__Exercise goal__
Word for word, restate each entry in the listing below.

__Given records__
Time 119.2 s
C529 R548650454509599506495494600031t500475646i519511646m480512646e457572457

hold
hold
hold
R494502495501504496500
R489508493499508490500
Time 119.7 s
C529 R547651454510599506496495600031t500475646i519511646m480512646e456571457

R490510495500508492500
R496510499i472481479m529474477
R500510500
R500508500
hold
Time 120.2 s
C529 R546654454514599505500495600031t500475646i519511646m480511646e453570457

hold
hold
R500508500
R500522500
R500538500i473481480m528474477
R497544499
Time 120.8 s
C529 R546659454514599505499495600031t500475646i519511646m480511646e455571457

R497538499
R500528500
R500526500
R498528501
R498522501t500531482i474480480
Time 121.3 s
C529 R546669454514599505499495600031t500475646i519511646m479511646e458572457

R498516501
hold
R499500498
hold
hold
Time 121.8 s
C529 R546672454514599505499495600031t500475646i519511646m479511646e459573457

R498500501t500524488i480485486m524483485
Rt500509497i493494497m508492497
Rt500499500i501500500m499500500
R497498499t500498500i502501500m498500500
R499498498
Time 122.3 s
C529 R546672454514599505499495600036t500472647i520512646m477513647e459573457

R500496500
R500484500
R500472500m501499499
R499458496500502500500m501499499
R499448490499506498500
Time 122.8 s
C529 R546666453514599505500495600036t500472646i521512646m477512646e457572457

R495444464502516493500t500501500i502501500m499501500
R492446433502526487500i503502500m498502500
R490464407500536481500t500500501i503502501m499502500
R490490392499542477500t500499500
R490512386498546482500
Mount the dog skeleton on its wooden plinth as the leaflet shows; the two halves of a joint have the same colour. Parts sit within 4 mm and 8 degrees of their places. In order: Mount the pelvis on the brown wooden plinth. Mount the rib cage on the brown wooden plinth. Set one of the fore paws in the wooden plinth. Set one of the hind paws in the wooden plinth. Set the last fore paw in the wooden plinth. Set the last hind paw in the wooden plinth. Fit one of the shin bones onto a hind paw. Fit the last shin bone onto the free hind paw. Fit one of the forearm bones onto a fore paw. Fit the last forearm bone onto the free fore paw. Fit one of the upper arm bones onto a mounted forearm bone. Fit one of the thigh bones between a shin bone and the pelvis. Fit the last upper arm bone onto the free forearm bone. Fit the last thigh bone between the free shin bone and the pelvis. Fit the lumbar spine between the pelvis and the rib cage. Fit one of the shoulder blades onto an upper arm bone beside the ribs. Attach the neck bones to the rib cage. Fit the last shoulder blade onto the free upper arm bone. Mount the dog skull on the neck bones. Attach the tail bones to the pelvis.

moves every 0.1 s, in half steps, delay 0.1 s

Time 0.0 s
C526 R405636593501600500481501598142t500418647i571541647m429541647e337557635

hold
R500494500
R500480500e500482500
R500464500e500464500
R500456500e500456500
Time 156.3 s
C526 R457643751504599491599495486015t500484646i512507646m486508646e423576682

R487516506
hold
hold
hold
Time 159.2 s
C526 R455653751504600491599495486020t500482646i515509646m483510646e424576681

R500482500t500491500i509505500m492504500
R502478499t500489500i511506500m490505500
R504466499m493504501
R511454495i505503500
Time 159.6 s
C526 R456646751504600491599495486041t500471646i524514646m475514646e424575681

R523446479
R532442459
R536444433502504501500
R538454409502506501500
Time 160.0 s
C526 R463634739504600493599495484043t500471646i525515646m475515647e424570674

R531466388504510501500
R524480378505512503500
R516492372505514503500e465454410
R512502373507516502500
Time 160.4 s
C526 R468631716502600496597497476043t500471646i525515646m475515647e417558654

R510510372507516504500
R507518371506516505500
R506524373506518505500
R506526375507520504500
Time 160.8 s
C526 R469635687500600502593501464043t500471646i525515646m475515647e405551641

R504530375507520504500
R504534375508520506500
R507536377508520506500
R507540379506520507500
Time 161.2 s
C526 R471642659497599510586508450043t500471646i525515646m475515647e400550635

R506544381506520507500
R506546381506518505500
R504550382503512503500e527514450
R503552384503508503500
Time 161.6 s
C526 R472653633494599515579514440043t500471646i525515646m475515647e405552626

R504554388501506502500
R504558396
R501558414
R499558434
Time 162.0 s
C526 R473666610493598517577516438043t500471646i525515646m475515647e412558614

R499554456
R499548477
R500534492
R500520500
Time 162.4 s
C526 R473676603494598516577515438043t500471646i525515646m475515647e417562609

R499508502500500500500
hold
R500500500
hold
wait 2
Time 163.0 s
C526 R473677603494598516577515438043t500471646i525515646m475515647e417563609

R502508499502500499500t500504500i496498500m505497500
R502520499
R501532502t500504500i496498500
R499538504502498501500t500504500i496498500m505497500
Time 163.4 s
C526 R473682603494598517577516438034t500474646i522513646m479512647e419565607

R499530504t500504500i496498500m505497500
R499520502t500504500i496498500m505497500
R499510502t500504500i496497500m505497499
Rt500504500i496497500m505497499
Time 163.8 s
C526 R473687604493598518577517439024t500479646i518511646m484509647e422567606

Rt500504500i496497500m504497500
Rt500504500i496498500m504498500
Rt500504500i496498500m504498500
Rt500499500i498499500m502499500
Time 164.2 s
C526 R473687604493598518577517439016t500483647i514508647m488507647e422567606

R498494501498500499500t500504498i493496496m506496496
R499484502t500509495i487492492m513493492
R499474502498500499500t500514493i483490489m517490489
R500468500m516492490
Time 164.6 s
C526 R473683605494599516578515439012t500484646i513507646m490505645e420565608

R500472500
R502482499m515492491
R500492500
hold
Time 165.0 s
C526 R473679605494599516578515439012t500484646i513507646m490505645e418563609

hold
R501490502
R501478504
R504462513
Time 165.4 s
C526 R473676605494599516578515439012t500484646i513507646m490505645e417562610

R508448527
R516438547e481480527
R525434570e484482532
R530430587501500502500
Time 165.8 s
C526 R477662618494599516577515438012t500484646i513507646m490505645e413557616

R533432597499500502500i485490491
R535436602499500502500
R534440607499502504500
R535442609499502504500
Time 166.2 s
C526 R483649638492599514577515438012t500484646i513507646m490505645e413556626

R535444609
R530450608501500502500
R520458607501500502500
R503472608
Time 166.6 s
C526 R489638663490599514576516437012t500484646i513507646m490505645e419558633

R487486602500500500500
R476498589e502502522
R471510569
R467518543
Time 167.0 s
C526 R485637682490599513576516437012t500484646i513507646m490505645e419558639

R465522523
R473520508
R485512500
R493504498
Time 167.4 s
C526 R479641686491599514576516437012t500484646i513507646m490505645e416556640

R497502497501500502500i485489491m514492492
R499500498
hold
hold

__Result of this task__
Time 119.2 s
C529 R548650454509599506495494600031t500475646i519511646m480512646e457572457

hold
hold
hold
R494502495501504496500
R489508493499508490500
Time 119.7 s
C529 R547651454510599506496495600031t500475646i519511646m480512646e456571457

R490510495500508492500
R496510499i472481479m529474477
R500510500
R500508500
hold
Time 120.2 s
C529 R546654454514599505500495600031t500475646i519511646m480511646e453570457

hold
hold
R500508500
R500522500
R500538500i473481480m528474477
R497544499
Time 120.8 s
C529 R546659454514599505499495600031t500475646i519511646m480511646e455571457

R497538499
R500528500
R500526500
R498528501
R498522501t500531482i474480480
Time 121.3 s
C529 R546669454514599505499495600031t500475646i519511646m479511646e458572457

R498516501
hold
R499500498
hold
hold
Time 121.8 s
C529 R546672454514599505499495600031t500475646i519511646m479511646e459573457

R498500501t500524488i480485486m524483485
Rt500509497i493494497m508492497
Rt500499500i501500500m499500500
R497498499t500498500i502501500m498500500
R499498498
Time 122.3 s
C529 R546672454514599505499495600036t500472647i520512646m477513647e459573457

R500496500
R500484500
R500472500m501499499
R499458496500502500500m501499499
R499448490499506498500
Time 122.8 s
C529 R546666453514599505500495600036t500472646i521512646m477512646e457572457

R495444464502516493500t500501500i502501500m499501500
R492446433502526487500i503502500m498502500
R490464407500536481500t500500501i503502501m499502500
R490490392499542477500t500499500
R490512386498546482500
Mount the dog skeleton on its wooden plinth as the leaflet shows; the two halves of a joint have the same colour. Parts sit within 4 mm and 8 degrees of their places. In order: Mount the pelvis on the brown wooden plinth. Mount the rib cage on the brown wooden plinth. Set one of the fore paws in the wooden plinth. Set one of the hind paws in the wooden plinth. Set the last fore paw in the wooden plinth. Set the last hind paw in the wooden plinth. Fit one of the shin bones onto a hind paw. Fit the last shin bone onto the free hind paw. Fit one of the forearm bones onto a fore paw. Fit the last forearm bone onto the free fore paw. Fit one of the upper arm bones onto a mounted forearm bone. Fit one of the thigh bones between a shin bone and the pelvis. Fit the last upper arm bone onto the free forearm bone. Fit the last thigh bone between the free shin bone and the pelvis. Fit the lumbar spine between the pelvis and the rib cage. Fit one of the shoulder blades onto an upper arm bone beside the ribs. Attach the neck bones to the rib cage. Fit the last shoulder blade onto the free upper arm bone. Mount the dog skull on the neck bones. Attach the tail bones to the pelvis.

moves every 0.1 s, in half steps, delay 0.1 s

Time 0.0 s
C526 R405636593501600500481501598142t500418647i571541647m429541647e337557635

hold
R500494500
R500480500e500482500
R500464500e500464500
R500456500e500456500
Time 156.3 s
C526 R457643751504599491599495486015t500484646i512507646m486508646e423576682

R487516506
hold
hold
hold
Time 159.2 s
C526 R455653751504600491599495486020t500482646i515509646m483510646e424576681

R500482500t500491500i509505500m492504500
R502478499t500489500i511506500m490505500
R504466499m493504501
R511454495i505503500
Time 159.6 s
C526 R456646751504600491599495486041t500471646i524514646m475514646e424575681

R523446479
R532442459
R536444433502504501500
R538454409502506501500
Time 160.0 s
C526 R463634739504600493599495484043t500471646i525515646m475515647e424570674

R531466388504510501500
R524480378505512503500
R516492372505514503500e465454410
R512502373507516502500
Time 160.4 s
C526 R468631716502600496597497476043t500471646i525515646m475515647e417558654

R510510372507516504500
R507518371506516505500
R506524373506518505500
R506526375507520504500
Time 160.8 s
C526 R469635687500600502593501464043t500471646i525515646m475515647e405551641

R504530375507520504500
R504534375508520506500
R507536377508520506500
R507540379506520507500
Time 161.2 s
C526 R471642659497599510586508450043t500471646i525515646m475515647e400550635

R506544381506520507500
R506546381506518505500
R504550382503512503500e527514450
R503552384503508503500
Time 161.6 s
C526 R472653633494599515579514440043t500471646i525515646m475515647e405552626

R504554388501506502500
R504558396
R501558414
R499558434
Time 162.0 s
C526 R473666610493598517577516438043t500471646i525515646m475515647e412558614

R499554456
R499548477
R500534492
R500520500
Time 162.4 s
C526 R473676603494598516577515438043t500471646i525515646m475515647e417562609

R499508502500500500500
hold
R500500500
hold
wait 2
Time 163.0 s
C526 R473677603494598516577515438043t500471646i525515646m475515647e417563609

R502508499502500499500t500504500i496498500m505497500
R502520499
R501532502t500504500i496498500
R499538504502498501500t500504500i496498500m505497500
Time 163.4 s
C526 R473682603494598517577516438034t500474646i522513646m479512647e419565607

R499530504t500504500i496498500m505497500
R499520502t500504500i496498500m505497500
R499510502t500504500i496497500m505497499
Rt500504500i496497500m505497499
Time 163.8 s
C526 R473687604493598518577517439024t500479646i518511646m484509647e422567606

Rt500504500i496497500m504497500
Rt500504500i496498500m504498500
Rt500504500i496498500m504498500
Rt500499500i498499500m502499500
Time 164.2 s
C526 R473687604493598518577517439016t500483647i514508647m488507647e422567606

R498494501498500499500t500504498i493496496m506496496
R499484502t500509495i487492492m513493492
R499474502498500499500t500514493i483490489m517490489
R500468500m516492490
Time 164.6 s
C526 R473683605494599516578515439012t500484646i513507646m490505645e420565608

R500472500
R502482499m515492491
R500492500
hold
Time 165.0 s
C526 R473679605494599516578515439012t500484646i513507646m490505645e418563609

hold
R501490502
R501478504
R504462513
Time 165.4 s
C526 R473676605494599516578515439012t500484646i513507646m490505645e417562610

R508448527
R516438547e481480527
R525434570e484482532
R530430587501500502500
Time 165.8 s
C526 R477662618494599516577515438012t500484646i513507646m490505645e413557616

R533432597499500502500i485490491
R535436602499500502500
R534440607499502504500
R535442609499502504500
Time 166.2 s
C526 R483649638492599514577515438012t500484646i513507646m490505645e413556626

R535444609
R530450608501500502500
R520458607501500502500
R503472608
Time 166.6 s
C526 R489638663490599514576516437012t500484646i513507646m490505645e419558633

R487486602500500500500
R476498589e502502522
R471510569
R467518543
Time 167.0 s
C526 R485637682490599513576516437012t500484646i513507646m490505645e419558639

R465522523
R473520508
R485512500
R493504498
Time 167.4 s
C526 R479641686491599514576516437012t500484646i513507646m490505645e416556640

R497502497501500502500i485489491m514492492
R499500498
hold
hold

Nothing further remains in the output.